The nightingale acts almost as a muse for the poet's reflections as he moves from his initial response to the song of the nightingale to the poet's distancing of himself from the bird in the final stanza.
For instance, in Stanza I the poet, whose
heart aches and a drowsy numbness pains/My sense, as though of hemlock
is touched by the bird's song, causing him to wish that he could reach a state of numb astraction with the bird and
,,,leave the world unseen, And with thee fade away into the forest dim
by becoming numb through drinking "a beaker full of the warm South."
As a transition into the next stanza, Keats repeats the word fade; however, fade moves into dissolve as Keats contemplates death, not just a numbness to pain as he moves to Stanza IV in which he tells the "darkling" that he has been
half in love with easeful Death," and "Now more than ever it seems rich to die,/To cease upon the midnight with no pain,/while thou art pouring forth thy sould aborad/In such an ectasy!
Here Keats separates himself from the nightingale as he realizes that the "immortal Bird" is not meant for death: There is a continuum for it as the "self-same song" has been heard by Ruth and others of the ages. He bids "Adieu!" to the bird as is "tolled" by the song back to his "sole self" and reminded of his mortality. With all these conflicting musings, Keats wonders in the last line of the ode if his thoughts are merely illusionary, "a waking dream."
Sources:
-
eNotes Editor
Posted by kc4u on Friday July 3, 2009 at 10:03 AM'Ode to a Nightingale' deals with the antinomy between the real and the imaginative: the poet's imaginative excursion induced by the song of the nightingale into the dimly dark, fragrant, nocturnal nature, and the journey back to the reality of lived existence. The bird's song serves as an intense reminder of the world of imagination, a world of permanence as opposed to the human world of transience, of suffering and decay and death. Looking for transportation to the world of the nightingale, the poet searches for possible modes of escape. Rejecting wine, old and new, he opts for the 'viewless wings of Poesy' to 'fade into the forest dim'. 'Already with thee' in line 35 marks the poet's empathy with the bird.
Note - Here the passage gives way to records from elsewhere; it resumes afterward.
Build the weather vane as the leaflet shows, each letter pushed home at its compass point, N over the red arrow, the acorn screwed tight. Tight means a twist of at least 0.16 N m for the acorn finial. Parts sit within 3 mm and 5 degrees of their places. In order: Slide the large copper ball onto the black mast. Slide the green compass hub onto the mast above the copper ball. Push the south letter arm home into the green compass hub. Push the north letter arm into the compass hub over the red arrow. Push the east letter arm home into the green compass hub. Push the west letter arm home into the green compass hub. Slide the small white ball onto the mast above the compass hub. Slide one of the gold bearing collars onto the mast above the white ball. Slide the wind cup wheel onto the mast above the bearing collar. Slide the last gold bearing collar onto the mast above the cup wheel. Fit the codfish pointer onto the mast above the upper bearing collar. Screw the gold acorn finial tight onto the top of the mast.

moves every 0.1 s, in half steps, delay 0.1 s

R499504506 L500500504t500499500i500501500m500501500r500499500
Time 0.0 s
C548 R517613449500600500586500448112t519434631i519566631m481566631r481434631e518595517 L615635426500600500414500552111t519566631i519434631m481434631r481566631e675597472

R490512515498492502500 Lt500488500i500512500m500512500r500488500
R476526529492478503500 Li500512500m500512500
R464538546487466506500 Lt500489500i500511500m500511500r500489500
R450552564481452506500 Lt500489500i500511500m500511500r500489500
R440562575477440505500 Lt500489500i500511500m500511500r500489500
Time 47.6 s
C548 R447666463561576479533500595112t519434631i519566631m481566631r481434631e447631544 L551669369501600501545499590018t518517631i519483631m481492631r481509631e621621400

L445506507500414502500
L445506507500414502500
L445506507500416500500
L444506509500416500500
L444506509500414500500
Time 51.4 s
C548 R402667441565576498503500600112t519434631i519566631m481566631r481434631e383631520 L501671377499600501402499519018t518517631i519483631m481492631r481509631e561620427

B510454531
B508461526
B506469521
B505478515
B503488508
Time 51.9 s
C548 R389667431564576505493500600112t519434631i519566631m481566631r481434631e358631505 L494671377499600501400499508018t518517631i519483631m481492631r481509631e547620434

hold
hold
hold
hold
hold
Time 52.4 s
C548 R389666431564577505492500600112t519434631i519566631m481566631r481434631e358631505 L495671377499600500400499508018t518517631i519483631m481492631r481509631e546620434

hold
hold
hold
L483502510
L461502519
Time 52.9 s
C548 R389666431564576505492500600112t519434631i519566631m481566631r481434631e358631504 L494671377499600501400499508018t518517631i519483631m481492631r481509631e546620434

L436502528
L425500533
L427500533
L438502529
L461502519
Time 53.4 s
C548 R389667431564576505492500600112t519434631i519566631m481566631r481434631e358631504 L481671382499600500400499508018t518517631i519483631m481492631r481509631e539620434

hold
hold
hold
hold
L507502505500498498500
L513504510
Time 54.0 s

The song-bird entices the poet through the dark forest, the 'embalmed darkness', the poet following the bird to some 'magic casements' opening on to the surging seas of 'faery lands forlorn'. The poet is then tolled back to the real world, confused and disenchanted, having known the limits of imagination, having felt the tragic disillusion of the journey of the mind.
-
eNotes Editor
Posted by pmiranda2857 on Friday July 10, 2009 at 5:45 AMIn this poem, Keats develops themes that run concurrent with his other works, the question of the worth of human existence and whether the creative spirit that is inspired by nature, is capable of capturing the true essence of beauty that is expressed in nature and that is a reflection of a world that ordinary mortals cannot see. Keats feels connected to the world beyond that which is seen. He tries to capture the essence of what he feels and sees in his mind's eye in his poetry.
Keats also celebrates life's simplicity in listening to the song of the nightingale. This poem is one of five "Odes" that Keats writes to express his sense of being one with both nature and a higher level of existence. Keats, like many creative geniuses, experiences a sense of struggle between his earthly life and the spirit realm which seems to call to him, and which he must venture to visit to gain insight into his artistic nature.
Keats poetry is inspired by his ability to slip between the veil that separates the mortal world from the immortal world of eternity. His poetry examines and reflects upon the mortal coil, but often, Keats recognizes that the immortal world holds much greater beauty and wonder. He longs, as a mortal, bound to an earthly existence, to embrace the wonder and joy of the spiritual realm.